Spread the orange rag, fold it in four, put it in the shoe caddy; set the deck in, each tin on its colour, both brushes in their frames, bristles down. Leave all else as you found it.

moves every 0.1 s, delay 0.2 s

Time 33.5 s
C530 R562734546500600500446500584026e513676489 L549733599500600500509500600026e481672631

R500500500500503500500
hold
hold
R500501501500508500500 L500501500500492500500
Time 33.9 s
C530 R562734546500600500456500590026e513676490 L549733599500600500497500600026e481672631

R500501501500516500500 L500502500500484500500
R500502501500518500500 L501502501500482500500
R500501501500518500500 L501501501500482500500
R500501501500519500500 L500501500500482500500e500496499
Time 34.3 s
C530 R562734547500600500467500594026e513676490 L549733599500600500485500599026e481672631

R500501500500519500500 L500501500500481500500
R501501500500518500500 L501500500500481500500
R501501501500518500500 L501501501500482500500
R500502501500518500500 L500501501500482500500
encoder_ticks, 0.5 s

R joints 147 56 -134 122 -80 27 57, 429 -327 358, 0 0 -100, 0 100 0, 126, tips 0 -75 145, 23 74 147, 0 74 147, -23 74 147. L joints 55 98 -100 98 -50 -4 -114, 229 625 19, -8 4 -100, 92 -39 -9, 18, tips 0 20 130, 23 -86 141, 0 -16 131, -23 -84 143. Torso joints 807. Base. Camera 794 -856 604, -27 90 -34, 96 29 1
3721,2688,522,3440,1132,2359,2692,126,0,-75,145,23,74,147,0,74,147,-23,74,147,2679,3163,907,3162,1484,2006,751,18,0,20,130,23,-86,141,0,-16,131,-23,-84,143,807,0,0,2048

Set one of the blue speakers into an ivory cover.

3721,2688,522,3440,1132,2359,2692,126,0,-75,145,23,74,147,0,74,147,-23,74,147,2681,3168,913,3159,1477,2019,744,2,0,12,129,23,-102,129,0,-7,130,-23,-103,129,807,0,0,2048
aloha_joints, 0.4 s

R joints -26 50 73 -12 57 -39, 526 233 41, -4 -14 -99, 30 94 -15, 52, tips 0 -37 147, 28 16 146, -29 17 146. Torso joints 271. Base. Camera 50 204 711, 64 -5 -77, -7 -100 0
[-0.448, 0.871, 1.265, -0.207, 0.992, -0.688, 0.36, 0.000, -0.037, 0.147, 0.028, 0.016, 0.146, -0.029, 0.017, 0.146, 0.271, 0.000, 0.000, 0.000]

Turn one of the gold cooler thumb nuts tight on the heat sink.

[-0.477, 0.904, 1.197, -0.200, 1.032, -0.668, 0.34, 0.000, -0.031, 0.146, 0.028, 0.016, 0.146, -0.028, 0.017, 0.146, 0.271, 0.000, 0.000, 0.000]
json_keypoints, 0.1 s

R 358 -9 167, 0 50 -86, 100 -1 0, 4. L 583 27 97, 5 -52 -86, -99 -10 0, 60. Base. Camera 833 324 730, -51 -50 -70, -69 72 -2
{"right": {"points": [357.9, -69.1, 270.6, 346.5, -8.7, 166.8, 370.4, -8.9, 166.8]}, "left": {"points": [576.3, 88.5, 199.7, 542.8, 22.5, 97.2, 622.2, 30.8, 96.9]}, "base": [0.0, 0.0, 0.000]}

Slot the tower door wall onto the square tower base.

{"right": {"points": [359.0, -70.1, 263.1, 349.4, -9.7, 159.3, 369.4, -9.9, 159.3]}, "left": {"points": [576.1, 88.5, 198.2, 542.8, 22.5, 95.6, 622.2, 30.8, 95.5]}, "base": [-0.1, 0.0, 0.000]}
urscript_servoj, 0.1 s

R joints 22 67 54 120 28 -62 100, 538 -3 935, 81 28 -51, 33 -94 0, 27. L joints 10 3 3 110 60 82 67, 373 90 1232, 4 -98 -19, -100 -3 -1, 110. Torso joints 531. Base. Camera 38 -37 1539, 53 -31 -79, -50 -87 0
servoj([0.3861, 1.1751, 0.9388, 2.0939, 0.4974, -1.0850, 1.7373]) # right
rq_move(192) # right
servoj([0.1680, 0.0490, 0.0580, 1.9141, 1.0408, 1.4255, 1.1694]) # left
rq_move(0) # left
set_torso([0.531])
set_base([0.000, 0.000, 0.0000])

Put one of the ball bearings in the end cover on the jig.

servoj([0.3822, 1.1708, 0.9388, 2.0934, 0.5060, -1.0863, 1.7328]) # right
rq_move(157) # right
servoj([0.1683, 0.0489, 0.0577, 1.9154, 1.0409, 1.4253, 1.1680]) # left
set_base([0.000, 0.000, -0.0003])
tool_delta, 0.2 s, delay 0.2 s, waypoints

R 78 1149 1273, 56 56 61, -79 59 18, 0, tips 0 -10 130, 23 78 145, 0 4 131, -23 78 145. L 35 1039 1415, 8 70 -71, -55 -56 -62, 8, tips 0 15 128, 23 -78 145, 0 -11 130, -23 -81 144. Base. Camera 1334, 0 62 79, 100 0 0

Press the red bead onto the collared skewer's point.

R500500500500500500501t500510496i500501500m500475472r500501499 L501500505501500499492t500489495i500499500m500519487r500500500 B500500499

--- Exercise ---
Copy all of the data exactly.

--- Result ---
Spread the orange rag, fold it in four, put it in the shoe caddy; set the deck in, each tin on its colour, both brushes in their frames, bristles down. Leave all else as you found it.

moves every 0.1 s, delay 0.2 s

Time 33.5 s
C530 R562734546500600500446500584026e513676489 L549733599500600500509500600026e481672631

R500500500500503500500
hold
hold
R500501501500508500500 L500501500500492500500
Time 33.9 s
C530 R562734546500600500456500590026e513676490 L549733599500600500497500600026e481672631

R500501501500516500500 L500502500500484500500
R500502501500518500500 L501502501500482500500
R500501501500518500500 L501501501500482500500
R500501501500519500500 L500501500500482500500e500496499
Time 34.3 s
C530 R562734547500600500467500594026e513676490 L549733599500600500485500599026e481672631

R500501500500519500500 L500501500500481500500
R501501500500518500500 L501500500500481500500
R501501501500518500500 L501501501500482500500
R500502501500518500500 L500501501500482500500
encoder_ticks, 0.5 s

R joints 147 56 -134 122 -80 27 57, 429 -327 358, 0 0 -100, 0 100 0, 126, tips 0 -75 145, 23 74 147, 0 74 147, -23 74 147. L joints 55 98 -100 98 -50 -4 -114, 229 625 19, -8 4 -100, 92 -39 -9, 18, tips 0 20 130, 23 -86 141, 0 -16 131, -23 -84 143. Torso joints 807. Base. Camera 794 -856 604, -27 90 -34, 96 29 1
3721,2688,522,3440,1132,2359,2692,126,0,-75,145,23,74,147,0,74,147,-23,74,147,2679,3163,907,3162,1484,2006,751,18,0,20,130,23,-86,141,0,-16,131,-23,-84,143,807,0,0,2048

Set one of the blue speakers into an ivory cover.

3721,2688,522,3440,1132,2359,2692,126,0,-75,145,23,74,147,0,74,147,-23,74,147,2681,3168,913,3159,1477,2019,744,2,0,12,129,23,-102,129,0,-7,130,-23,-103,129,807,0,0,2048
aloha_joints, 0.4 s

R joints -26 50 73 -12 57 -39, 526 233 41, -4 -14 -99, 30 94 -15, 52, tips 0 -37 147, 28 16 146, -29 17 146. Torso joints 271. Base. Camera 50 204 711, 64 -5 -77, -7 -100 0
[-0.448, 0.871, 1.265, -0.207, 0.992, -0.688, 0.36, 0.000, -0.037, 0.147, 0.028, 0.016, 0.146, -0.029, 0.017, 0.146, 0.271, 0.000, 0.000, 0.000]

Turn one of the gold cooler thumb nuts tight on the heat sink.

[-0.477, 0.904, 1.197, -0.200, 1.032, -0.668, 0.34, 0.000, -0.031, 0.146, 0.028, 0.016, 0.146, -0.028, 0.017, 0.146, 0.271, 0.000, 0.000, 0.000]
json_keypoints, 0.1 s

R 358 -9 167, 0 50 -86, 100 -1 0, 4. L 583 27 97, 5 -52 -86, -99 -10 0, 60. Base. Camera 833 324 730, -51 -50 -70, -69 72 -2
{"right": {"points": [357.9, -69.1, 270.6, 346.5, -8.7, 166.8, 370.4, -8.9, 166.8]}, "left": {"points": [576.3, 88.5, 199.7, 542.8, 22.5, 97.2, 622.2, 30.8, 96.9]}, "base": [0.0, 0.0, 0.000]}

Slot the tower door wall onto the square tower base.

{"right": {"points": [359.0, -70.1, 263.1, 349.4, -9.7, 159.3, 369.4, -9.9, 159.3]}, "left": {"points": [576.1, 88.5, 198.2, 542.8, 22.5, 95.6, 622.2, 30.8, 95.5]}, "base": [-0.1, 0.0, 0.000]}
urscript_servoj, 0.1 s

R joints 22 67 54 120 28 -62 100, 538 -3 935, 81 28 -51, 33 -94 0, 27. L joints 10 3 3 110 60 82 67, 373 90 1232, 4 -98 -19, -100 -3 -1, 110. Torso joints 531. Base. Camera 38 -37 1539, 53 -31 -79, -50 -87 0
servoj([0.3861, 1.1751, 0.9388, 2.0939, 0.4974, -1.0850, 1.7373]) # right
rq_move(192) # right
servoj([0.1680, 0.0490, 0.0580, 1.9141, 1.0408, 1.4255, 1.1694]) # left
rq_move(0) # left
set_torso([0.531])
set_base([0.000, 0.000, 0.0000])

Put one of the ball bearings in the end cover on the jig.

servoj([0.3822, 1.1708, 0.9388, 2.0934, 0.5060, -1.0863, 1.7328]) # right
rq_move(157) # right
servoj([0.1683, 0.0489, 0.0577, 1.9154, 1.0409, 1.4253, 1.1680]) # left
set_base([0.000, 0.000, -0.0003])
tool_delta, 0.2 s, delay 0.2 s, waypoints

R 78 1149 1273, 56 56 61, -79 59 18, 0, tips 0 -10 130, 23 78 145, 0 4 131, -23 78 145. L 35 1039 1415, 8 70 -71, -55 -56 -62, 8, tips 0 15 128, 23 -78 145, 0 -11 130, -23 -81 144. Base. Camera 1334, 0 62 79, 100 0 0

Press the red bead onto the collared skewer's point.

R500500500500500500501t500510496i500501500m500475472r500501499 L501500505501500499492t500489495i500499500m500519487r500500500 B500500499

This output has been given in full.